Fig. 4: Ablation of FAP⁺ cells alters the stromal landscape, rapidly depletes matrix and enhances T cell infiltration.

a Representative (top) and quantification of (bottom) multiplex immunofluorescence images in tumors 1 week (left) and 2 weeks (right) post-treatment with PBS, MigR control or FAP-CAR T cells. First row depicts staining for stromal cell profiles, including FAP (green), α-SMA (red) and PDGFR-α (magenta). Second row depicts staining for ECM components including collagen hybridizing peptide (CHP) that detects remodeled collagen (red) and FN (green). Third row depicts distribution of T cells (CD3, red) and their spatial relationships to tumor cells (PanCK, green) and stromal cells (PDPN, magenta).
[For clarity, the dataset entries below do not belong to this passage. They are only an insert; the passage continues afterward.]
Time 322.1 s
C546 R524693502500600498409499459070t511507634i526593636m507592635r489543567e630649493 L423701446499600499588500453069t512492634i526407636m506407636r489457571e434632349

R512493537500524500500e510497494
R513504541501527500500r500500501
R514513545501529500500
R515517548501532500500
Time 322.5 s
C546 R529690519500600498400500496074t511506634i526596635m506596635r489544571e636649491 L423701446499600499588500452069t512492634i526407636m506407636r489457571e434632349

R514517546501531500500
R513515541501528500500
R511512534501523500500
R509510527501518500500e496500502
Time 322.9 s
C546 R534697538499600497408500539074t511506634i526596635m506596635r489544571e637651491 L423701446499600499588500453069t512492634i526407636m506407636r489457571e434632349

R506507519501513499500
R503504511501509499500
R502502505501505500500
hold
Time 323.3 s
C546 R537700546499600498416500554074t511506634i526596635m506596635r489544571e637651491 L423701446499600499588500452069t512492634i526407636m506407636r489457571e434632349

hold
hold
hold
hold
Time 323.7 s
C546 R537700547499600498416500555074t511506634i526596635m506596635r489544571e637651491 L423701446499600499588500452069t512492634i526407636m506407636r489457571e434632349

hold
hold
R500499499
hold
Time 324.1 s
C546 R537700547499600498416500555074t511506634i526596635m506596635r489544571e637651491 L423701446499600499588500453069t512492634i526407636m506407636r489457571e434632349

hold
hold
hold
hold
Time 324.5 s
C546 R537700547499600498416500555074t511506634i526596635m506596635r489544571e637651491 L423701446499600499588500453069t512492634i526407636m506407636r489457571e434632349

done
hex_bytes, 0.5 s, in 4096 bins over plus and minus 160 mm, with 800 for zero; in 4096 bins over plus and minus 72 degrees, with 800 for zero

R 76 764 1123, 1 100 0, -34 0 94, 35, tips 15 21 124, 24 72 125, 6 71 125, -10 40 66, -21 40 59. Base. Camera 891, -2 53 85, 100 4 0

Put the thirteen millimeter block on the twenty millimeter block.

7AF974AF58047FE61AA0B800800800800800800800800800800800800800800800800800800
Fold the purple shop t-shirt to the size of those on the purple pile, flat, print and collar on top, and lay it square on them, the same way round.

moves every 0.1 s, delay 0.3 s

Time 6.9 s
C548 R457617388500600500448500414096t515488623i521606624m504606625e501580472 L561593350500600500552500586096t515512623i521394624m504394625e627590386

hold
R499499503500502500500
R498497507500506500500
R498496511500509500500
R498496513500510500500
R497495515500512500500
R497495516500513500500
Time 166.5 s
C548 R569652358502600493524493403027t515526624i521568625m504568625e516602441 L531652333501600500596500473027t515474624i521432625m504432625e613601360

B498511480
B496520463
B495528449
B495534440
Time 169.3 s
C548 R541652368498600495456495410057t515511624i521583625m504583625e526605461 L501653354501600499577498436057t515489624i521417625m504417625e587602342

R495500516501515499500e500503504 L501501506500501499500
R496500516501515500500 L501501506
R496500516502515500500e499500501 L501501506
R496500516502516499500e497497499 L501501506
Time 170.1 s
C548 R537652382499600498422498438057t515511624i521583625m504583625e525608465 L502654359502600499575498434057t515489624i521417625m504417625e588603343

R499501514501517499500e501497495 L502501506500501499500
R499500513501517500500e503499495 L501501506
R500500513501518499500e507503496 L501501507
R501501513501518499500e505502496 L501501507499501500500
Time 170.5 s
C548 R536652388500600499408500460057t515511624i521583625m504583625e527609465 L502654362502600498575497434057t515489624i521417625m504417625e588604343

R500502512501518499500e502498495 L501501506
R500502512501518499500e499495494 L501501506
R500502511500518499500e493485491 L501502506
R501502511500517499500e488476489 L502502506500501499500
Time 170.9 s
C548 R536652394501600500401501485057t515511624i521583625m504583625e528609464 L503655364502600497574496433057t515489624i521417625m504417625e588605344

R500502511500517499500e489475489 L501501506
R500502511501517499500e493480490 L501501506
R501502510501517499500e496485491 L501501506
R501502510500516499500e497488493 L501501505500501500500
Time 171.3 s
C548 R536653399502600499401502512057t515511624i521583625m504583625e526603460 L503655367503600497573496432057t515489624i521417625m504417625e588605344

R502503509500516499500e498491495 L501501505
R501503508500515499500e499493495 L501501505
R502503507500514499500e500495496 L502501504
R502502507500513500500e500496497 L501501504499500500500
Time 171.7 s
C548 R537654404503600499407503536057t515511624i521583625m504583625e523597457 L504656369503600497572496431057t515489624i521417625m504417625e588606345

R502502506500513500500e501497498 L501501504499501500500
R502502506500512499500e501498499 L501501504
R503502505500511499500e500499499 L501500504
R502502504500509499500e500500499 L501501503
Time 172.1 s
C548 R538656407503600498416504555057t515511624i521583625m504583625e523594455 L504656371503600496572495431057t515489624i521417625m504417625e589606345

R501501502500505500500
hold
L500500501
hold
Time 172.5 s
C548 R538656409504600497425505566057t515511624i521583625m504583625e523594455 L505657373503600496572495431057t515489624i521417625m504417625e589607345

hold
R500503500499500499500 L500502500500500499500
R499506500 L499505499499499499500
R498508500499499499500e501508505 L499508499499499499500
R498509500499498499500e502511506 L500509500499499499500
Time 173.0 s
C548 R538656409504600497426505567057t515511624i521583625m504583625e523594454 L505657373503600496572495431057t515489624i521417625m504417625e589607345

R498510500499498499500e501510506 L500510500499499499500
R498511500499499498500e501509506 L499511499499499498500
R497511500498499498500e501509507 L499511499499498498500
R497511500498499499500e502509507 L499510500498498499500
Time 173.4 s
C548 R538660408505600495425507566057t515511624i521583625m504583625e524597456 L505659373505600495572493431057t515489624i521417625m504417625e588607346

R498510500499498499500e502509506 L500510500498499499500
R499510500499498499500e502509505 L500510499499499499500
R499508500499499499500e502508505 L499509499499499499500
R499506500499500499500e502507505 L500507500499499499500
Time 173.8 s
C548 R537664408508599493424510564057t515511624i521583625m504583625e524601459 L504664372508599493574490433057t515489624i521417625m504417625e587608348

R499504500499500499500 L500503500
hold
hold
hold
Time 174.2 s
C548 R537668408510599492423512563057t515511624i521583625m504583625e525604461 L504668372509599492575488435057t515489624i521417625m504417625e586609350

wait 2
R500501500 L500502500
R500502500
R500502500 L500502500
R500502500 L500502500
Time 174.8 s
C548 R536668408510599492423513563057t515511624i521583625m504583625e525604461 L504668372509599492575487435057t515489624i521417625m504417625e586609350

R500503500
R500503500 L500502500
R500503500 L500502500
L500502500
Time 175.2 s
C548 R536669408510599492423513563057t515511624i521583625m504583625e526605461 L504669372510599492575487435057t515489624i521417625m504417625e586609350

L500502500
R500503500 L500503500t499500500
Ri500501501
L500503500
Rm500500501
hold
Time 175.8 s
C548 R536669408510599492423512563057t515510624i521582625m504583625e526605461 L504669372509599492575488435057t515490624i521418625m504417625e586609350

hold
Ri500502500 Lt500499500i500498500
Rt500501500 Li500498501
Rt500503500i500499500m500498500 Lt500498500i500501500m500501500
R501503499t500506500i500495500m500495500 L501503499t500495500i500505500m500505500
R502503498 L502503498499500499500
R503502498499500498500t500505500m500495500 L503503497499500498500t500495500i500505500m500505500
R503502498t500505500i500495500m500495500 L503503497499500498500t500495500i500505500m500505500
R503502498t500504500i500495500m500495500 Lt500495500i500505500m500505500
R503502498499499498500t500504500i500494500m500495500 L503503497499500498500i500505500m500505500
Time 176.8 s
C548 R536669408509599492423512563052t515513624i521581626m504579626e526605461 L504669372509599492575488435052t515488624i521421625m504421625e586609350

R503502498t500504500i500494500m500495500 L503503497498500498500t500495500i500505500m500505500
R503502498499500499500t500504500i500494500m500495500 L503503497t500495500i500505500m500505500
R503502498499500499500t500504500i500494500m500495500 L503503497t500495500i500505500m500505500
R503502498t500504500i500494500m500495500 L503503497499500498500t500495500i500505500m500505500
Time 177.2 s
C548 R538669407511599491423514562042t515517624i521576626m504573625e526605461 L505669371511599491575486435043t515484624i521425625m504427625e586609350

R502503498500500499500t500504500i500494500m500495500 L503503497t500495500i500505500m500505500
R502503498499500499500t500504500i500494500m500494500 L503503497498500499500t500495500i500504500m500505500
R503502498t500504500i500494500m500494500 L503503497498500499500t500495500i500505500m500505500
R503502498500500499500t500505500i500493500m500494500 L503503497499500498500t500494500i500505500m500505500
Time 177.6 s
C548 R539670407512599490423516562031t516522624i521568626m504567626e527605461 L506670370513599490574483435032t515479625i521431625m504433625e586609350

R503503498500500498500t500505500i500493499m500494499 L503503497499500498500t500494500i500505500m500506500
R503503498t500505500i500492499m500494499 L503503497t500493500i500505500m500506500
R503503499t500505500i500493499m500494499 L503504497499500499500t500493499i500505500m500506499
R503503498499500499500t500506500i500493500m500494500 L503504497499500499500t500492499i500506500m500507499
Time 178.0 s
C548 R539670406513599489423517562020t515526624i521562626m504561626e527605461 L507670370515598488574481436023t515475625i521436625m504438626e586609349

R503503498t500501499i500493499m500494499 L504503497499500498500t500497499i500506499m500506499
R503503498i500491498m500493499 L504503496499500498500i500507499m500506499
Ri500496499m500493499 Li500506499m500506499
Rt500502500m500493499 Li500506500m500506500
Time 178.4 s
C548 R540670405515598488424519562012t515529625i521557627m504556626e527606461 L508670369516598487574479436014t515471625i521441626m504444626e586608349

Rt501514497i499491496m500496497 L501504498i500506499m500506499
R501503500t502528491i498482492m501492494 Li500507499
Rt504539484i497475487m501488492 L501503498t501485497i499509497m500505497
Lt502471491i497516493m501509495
Nuclei were stained with DAPI (blue). Scale bar: 100 μm. b t-SNE of multi-parametric flow cytometry demonstrating the immune cell profiles based on the gating strategy as depicted in Supplementary Fig. 8, including lymphocyte (left) and myeloid cells (right) in tumors 1 week (Top row) and 2 weeks (bottom row) post-treatment with PBS, MigR control or FAP-CAR T cells. The percentages of indicated immune cell subpopulations in total live cells or CD45.2⁺ cells from tumors for each group of mice quantified based on multi-parametric flow cytometry analysis. Data points are mean ± SD (n = 5 per group) and groups were compared using two-way ANOVA with Tukey’s multiple comparisons tests. ^*p < 0.05, ^**p < 0.01, ^***p < 0.001, and ^****p < 0.0001. a. PDGFRα (post 1 week): PBS vs. FAP-CAR, p = 0.032. PDGFRα (post 2 weeks): PBS vs. FAP-CAR, p = 0.002. Fibronectin (post 1 week): MigR vs. FAP-CAR, p = 0.022. CD3 (post 1 week): MigR vs. FAP-CAR, p = 0.005. PanCK (post 2 weeks): MigR vs. FAP-CAR, p = 0.004. b post 1 week: CD3 PBS vs. FAP-CAR, p = 0.047. CD8 PBS vs. FAP-CAR, p = 0.004, MigR vs. FAP-CAR, p = 0.020. post 2 weeks: Ly6C^lowLy6G⁺ MigR vs. FAP-CAR, p = 0.006. The p values for remaining comparisons are all <0.001 or <0.0001. Source data are provided as a Source Data file.